Twenty-two Canadians died as a result of the listeriosis crisis caused by Maple Leaf Foods in Toronto.

Ottawa (7 June 2010) - Little has changed in Canada in terms of keeping the country's food supply safer in the wake of the 2008 listeriosis outbreak at Maple Leaf Foods in Toronto.

Although Canada edged up one spot to fourth place from fifth in the 2010 Food Safety Performance World Ranking, the improvement is more a reflection of deteriorating standards in a number of other countries rather than improvement at home, says a food policy expert at the University of Regina.

"Basically, Canada has moved up one because some have actually moved down," concludes Sylvain Charlebois, associate director of the university's graduate school of public policy.
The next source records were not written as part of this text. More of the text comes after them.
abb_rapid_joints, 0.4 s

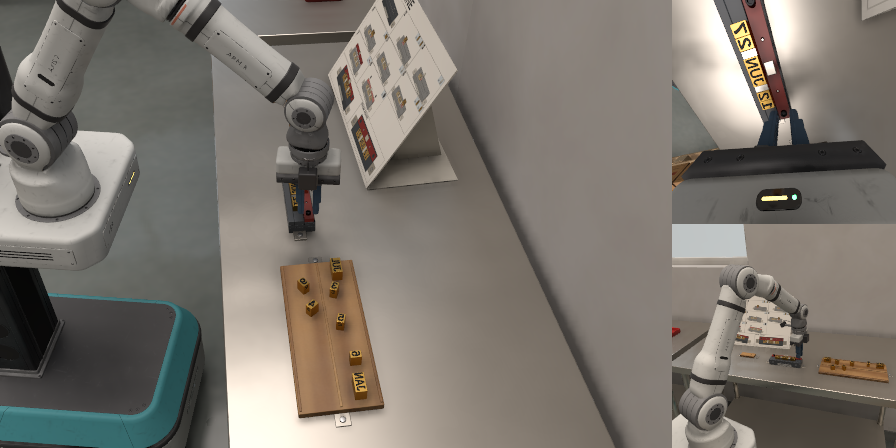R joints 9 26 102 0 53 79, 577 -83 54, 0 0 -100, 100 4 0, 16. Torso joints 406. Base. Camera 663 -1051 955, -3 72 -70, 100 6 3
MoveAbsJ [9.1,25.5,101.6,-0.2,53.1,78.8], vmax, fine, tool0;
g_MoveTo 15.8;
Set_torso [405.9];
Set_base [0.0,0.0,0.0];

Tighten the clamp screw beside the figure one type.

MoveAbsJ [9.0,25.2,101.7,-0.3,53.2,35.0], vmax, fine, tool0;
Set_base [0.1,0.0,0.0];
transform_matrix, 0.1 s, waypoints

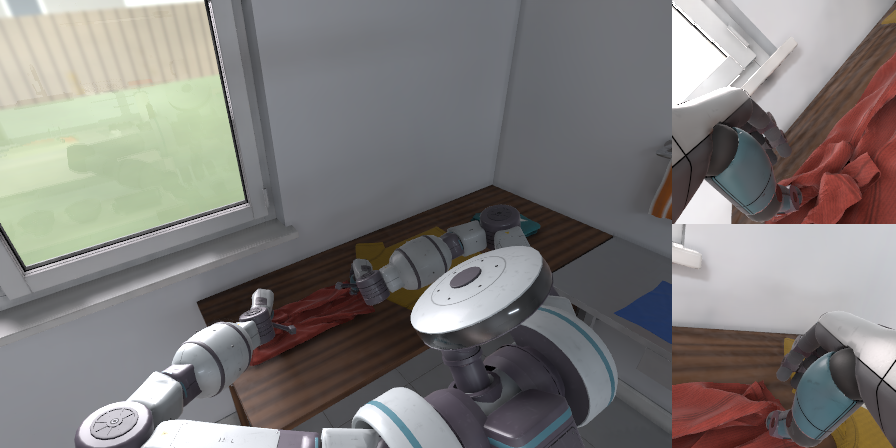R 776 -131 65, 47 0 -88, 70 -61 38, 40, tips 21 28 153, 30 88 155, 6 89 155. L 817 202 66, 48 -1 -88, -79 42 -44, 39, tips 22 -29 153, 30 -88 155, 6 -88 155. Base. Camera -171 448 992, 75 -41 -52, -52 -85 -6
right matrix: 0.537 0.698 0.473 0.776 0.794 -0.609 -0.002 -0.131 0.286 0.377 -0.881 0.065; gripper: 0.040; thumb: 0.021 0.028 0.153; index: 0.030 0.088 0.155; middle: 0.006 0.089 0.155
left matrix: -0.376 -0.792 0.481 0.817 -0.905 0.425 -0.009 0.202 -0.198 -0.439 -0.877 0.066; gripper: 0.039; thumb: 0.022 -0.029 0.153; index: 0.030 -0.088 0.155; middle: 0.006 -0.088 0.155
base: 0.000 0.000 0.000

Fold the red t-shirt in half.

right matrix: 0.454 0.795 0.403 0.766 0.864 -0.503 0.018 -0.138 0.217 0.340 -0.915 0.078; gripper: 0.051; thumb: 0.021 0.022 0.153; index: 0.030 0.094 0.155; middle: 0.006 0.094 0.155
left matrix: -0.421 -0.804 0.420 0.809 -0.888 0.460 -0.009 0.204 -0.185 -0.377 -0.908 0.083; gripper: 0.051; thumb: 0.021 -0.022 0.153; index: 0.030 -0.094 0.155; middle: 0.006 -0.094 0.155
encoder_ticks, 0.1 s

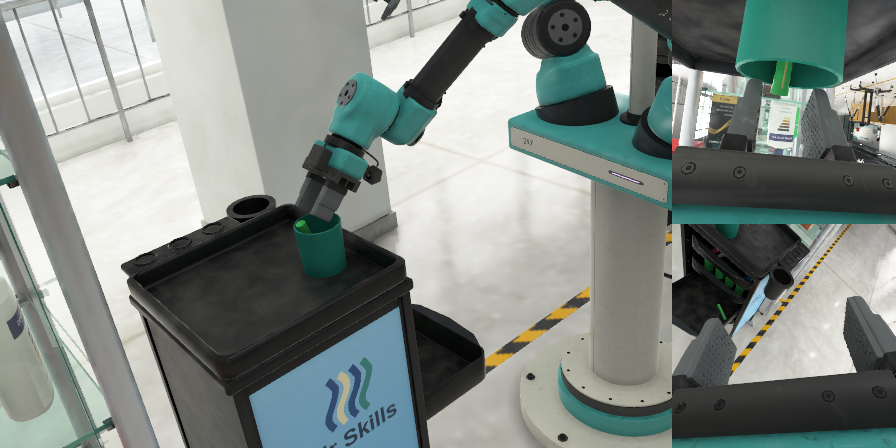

Denmark, Australia and the United Kingdom were ranked at the top among 17 countries included in the stuty. Italy, France and Ireland were at the bottom.

"My sense is that many countries do have a lot of work to do, but when you compare Canada with everyone else, Canada does quite well," Charlebois told CanWest News.

Since the last rankings were published in 2008, Canada's food safety system was shaken by the 2008 listeriosis outbreak in which 22 Canadians, mostly elderly living in long-term care facilities, died after consuming tainted deli meats produced at a federally-regulated plant run by Maple Leaf Foods.

Ottawa committed $75 million in the wake of the outbreak to implement the recommendations for improvement. The Canadian Food Inspection Agency (CFIA) has also spent a portion of a $113-million pool of money committed in 2008 to improve food and consumer safety through a food and consumer safety action plan.